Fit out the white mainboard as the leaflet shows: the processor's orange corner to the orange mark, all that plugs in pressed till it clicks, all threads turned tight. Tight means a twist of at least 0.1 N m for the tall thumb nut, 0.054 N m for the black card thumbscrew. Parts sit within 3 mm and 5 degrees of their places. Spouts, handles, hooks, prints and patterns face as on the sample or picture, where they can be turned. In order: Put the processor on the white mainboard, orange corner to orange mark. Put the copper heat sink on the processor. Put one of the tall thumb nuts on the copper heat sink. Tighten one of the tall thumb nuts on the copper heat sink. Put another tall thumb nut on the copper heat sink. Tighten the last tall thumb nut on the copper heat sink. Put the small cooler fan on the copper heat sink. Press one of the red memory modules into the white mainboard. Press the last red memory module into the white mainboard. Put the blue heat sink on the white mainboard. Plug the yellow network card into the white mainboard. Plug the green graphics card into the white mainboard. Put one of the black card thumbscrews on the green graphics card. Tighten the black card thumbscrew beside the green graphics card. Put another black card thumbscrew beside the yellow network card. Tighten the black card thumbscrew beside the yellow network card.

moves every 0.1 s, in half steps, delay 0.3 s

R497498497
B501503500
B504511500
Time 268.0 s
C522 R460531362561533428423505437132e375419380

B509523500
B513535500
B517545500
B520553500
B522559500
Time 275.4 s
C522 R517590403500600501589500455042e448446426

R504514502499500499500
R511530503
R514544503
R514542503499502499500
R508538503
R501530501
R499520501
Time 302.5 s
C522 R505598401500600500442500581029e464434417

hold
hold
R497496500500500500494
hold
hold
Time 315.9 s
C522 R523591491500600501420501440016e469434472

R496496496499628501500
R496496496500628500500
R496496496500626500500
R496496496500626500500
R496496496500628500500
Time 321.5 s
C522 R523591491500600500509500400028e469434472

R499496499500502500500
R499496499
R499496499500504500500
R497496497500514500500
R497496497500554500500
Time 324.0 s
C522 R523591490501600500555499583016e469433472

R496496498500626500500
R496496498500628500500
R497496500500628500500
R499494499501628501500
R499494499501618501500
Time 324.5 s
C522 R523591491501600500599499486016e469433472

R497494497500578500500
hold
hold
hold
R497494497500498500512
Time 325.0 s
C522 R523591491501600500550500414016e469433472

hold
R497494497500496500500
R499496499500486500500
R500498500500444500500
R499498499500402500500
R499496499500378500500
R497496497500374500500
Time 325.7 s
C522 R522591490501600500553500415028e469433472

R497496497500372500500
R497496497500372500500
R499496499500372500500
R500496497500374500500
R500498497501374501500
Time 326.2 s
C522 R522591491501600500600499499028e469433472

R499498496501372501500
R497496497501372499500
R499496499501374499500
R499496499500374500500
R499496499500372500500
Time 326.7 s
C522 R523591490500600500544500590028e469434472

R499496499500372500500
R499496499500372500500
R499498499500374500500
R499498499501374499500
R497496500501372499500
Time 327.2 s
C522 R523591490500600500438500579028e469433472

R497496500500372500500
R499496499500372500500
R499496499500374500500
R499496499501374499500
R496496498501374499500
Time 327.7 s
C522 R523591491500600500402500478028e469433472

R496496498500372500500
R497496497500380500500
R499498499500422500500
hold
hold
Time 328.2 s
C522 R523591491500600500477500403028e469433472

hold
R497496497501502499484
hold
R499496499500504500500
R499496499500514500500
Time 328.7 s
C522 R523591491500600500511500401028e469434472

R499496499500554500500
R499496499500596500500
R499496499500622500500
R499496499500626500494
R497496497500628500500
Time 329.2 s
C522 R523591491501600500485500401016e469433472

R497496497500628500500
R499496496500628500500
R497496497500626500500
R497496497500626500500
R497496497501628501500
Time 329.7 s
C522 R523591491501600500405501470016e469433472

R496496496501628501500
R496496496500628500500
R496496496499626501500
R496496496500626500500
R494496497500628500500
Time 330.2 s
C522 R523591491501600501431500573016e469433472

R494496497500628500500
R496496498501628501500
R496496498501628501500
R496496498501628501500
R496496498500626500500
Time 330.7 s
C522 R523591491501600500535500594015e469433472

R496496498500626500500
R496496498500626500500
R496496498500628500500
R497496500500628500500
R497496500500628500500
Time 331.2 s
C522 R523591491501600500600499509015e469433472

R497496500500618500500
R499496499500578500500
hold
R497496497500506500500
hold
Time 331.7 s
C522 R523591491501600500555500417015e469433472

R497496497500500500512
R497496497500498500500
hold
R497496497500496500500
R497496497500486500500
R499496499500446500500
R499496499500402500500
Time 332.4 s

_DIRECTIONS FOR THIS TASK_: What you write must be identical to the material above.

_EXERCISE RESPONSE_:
Fit out the white mainboard as the leaflet shows: the processor's orange corner to the orange mark, all that plugs in pressed till it clicks, all threads turned tight. Tight means a twist of at least 0.1 N m for the tall thumb nut, 0.054 N m for the black card thumbscrew. Parts sit within 3 mm and 5 degrees of their places. Spouts, handles, hooks, prints and patterns face as on the sample or picture, where they can be turned. In order: Put the processor on the white mainboard, orange corner to orange mark. Put the copper heat sink on the processor. Put one of the tall thumb nuts on the copper heat sink. Tighten one of the tall thumb nuts on the copper heat sink. Put another tall thumb nut on the copper heat sink. Tighten the last tall thumb nut on the copper heat sink. Put the small cooler fan on the copper heat sink. Press one of the red memory modules into the white mainboard. Press the last red memory module into the white mainboard. Put the blue heat sink on the white mainboard. Plug the yellow network card into the white mainboard. Plug the green graphics card into the white mainboard. Put one of the black card thumbscrews on the green graphics card. Tighten the black card thumbscrew beside the green graphics card. Put another black card thumbscrew beside the yellow network card. Tighten the black card thumbscrew beside the yellow network card.

moves every 0.1 s, in half steps, delay 0.3 s

R497498497
B501503500
B504511500
Time 268.0 s
C522 R460531362561533428423505437132e375419380

B509523500
B513535500
B517545500
B520553500
B522559500
Time 275.4 s
C522 R517590403500600501589500455042e448446426

R504514502499500499500
R511530503
R514544503
R514542503499502499500
R508538503
R501530501
R499520501
Time 302.5 s
C522 R505598401500600500442500581029e464434417

hold
hold
R497496500500500500494
hold
hold
Time 315.9 s
C522 R523591491500600501420501440016e469434472

R496496496499628501500
R496496496500628500500
R496496496500626500500
R496496496500626500500
R496496496500628500500
Time 321.5 s
C522 R523591491500600500509500400028e469434472

R499496499500502500500
R499496499
R499496499500504500500
R497496497500514500500
R497496497500554500500
Time 324.0 s
C522 R523591490501600500555499583016e469433472

R496496498500626500500
R496496498500628500500
R497496500500628500500
R499494499501628501500
R499494499501618501500
Time 324.5 s
C522 R523591491501600500599499486016e469433472

R497494497500578500500
hold
hold
hold
R497494497500498500512
Time 325.0 s
C522 R523591491501600500550500414016e469433472

hold
R497494497500496500500
R499496499500486500500
R500498500500444500500
R499498499500402500500
R499496499500378500500
R497496497500374500500
Time 325.7 s
C522 R522591490501600500553500415028e469433472

R497496497500372500500
R497496497500372500500
R499496499500372500500
R500496497500374500500
R500498497501374501500
Time 326.2 s
C522 R522591491501600500600499499028e469433472

R499498496501372501500
R497496497501372499500
R499496499501374499500
R499496499500374500500
R499496499500372500500
Time 326.7 s
C522 R523591490500600500544500590028e469434472

R499496499500372500500
R499496499500372500500
R499498499500374500500
R499498499501374499500
R497496500501372499500
Time 327.2 s
C522 R523591490500600500438500579028e469433472

R497496500500372500500
R499496499500372500500
R499496499500374500500
R499496499501374499500
R496496498501374499500
Time 327.7 s
C522 R523591491500600500402500478028e469433472

R496496498500372500500
R497496497500380500500
R499498499500422500500
hold
hold
Time 328.2 s
C522 R523591491500600500477500403028e469433472

hold
R497496497501502499484
hold
R499496499500504500500
R499496499500514500500
Time 328.7 s
C522 R523591491500600500511500401028e469434472

R499496499500554500500
R499496499500596500500
R499496499500622500500
R499496499500626500494
R497496497500628500500
Time 329.2 s
C522 R523591491501600500485500401016e469433472

R497496497500628500500
R499496496500628500500
R497496497500626500500
R497496497500626500500
R497496497501628501500
Time 329.7 s
C522 R523591491501600500405501470016e469433472

R496496496501628501500
R496496496500628500500
R496496496499626501500
R496496496500626500500
R494496497500628500500
Time 330.2 s
C522 R523591491501600501431500573016e469433472

R494496497500628500500
R496496498501628501500
R496496498501628501500
R496496498501628501500
R496496498500626500500
Time 330.7 s
C522 R523591491501600500535500594015e469433472

R496496498500626500500
R496496498500626500500
R496496498500628500500
R497496500500628500500
R497496500500628500500
Time 331.2 s
C522 R523591491501600500600499509015e469433472

R497496500500618500500
R499496499500578500500
hold
R497496497500506500500
hold
Time 331.7 s
C522 R523591491501600500555500417015e469433472

R497496497500500500512
R497496497500498500500
hold
R497496497500496500500
R497496497500486500500
R499496499500446500500
R499496499500402500500
Time 332.4 s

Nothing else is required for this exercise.